If you’ve gotten your COVID-19 vaccine, you’ve likely been told to keep your vaccination card safe. Don’t lose it, and take a photo of it in case you do. That card could soon become as important as your driver’s license or passport.

And just like IDs, the illegal market of vaccine cards is here.

Last week, law enforcement arrested a bar owner near Sacramento for selling fake vaccination cards. Todd Anderson is being charged with identity theft, falsifying medical records, and forging government documents.

“We're seeing these kinds of scams run wild,” says Sheera Frenkel, who covers cybersecurity for the New York Times. “It doesn't really matter if a particular state cracks down on it. If there are people in other parts of the country who are selling these cards online, those who want to run these scams, those who want to participate in these scams are going to find a way to buy fake vaccine cards.”

The cards are very simple and low tech, she says, which helped the vaccination rollout go more quickly and smoothly. But it also means these paper cards are extremely easy to forge, which will cause major hurdles down the road. “Finding a way to somehow authenticate people who have gotten the vaccine and those who haven't is going to be difficult.”

She says anti-vaccine groups are spreading information online about where to buy forged cards and instructions on how to print your own.

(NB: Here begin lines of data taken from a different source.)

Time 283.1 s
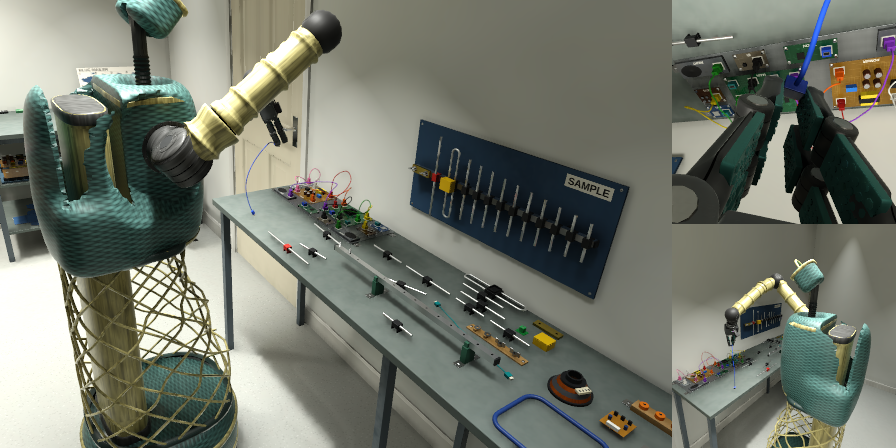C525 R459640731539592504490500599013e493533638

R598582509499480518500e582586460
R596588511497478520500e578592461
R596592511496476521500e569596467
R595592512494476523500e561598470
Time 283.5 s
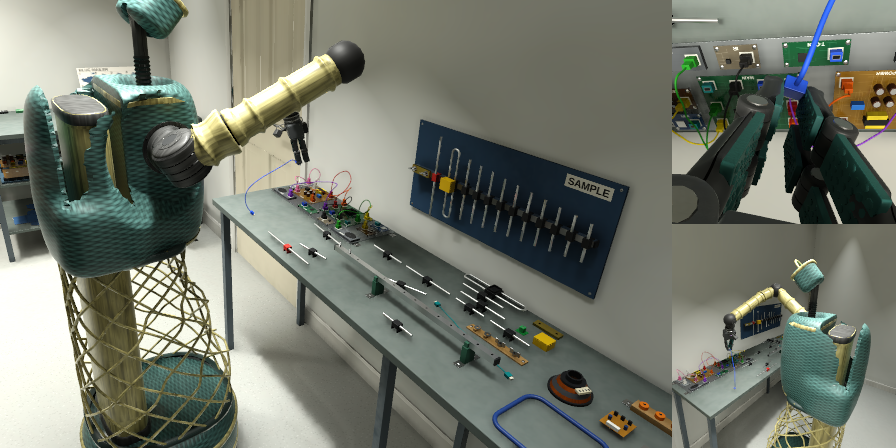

Three sellers she interviewed told her similar things: “If we don't want to get it, we shouldn't have to get it. And we want to try and help other people who are not interested in getting vaccinated [to] skirt authorities as well.”

So what are authorities doing? Frenkel says if states roll out digital vaccine passports, they won’t rely on the paper CDC cards as proof.

“What they're going to do is ask pharmacies or mass vaccinations sites in your state to give them the evidence that you got vaccinated. So they're basically going to take on verifying for themselves who got vaccinated and who didn't,” she says.

In other words, keep that CDC card safe, but soon, you may need a bit more proof than that.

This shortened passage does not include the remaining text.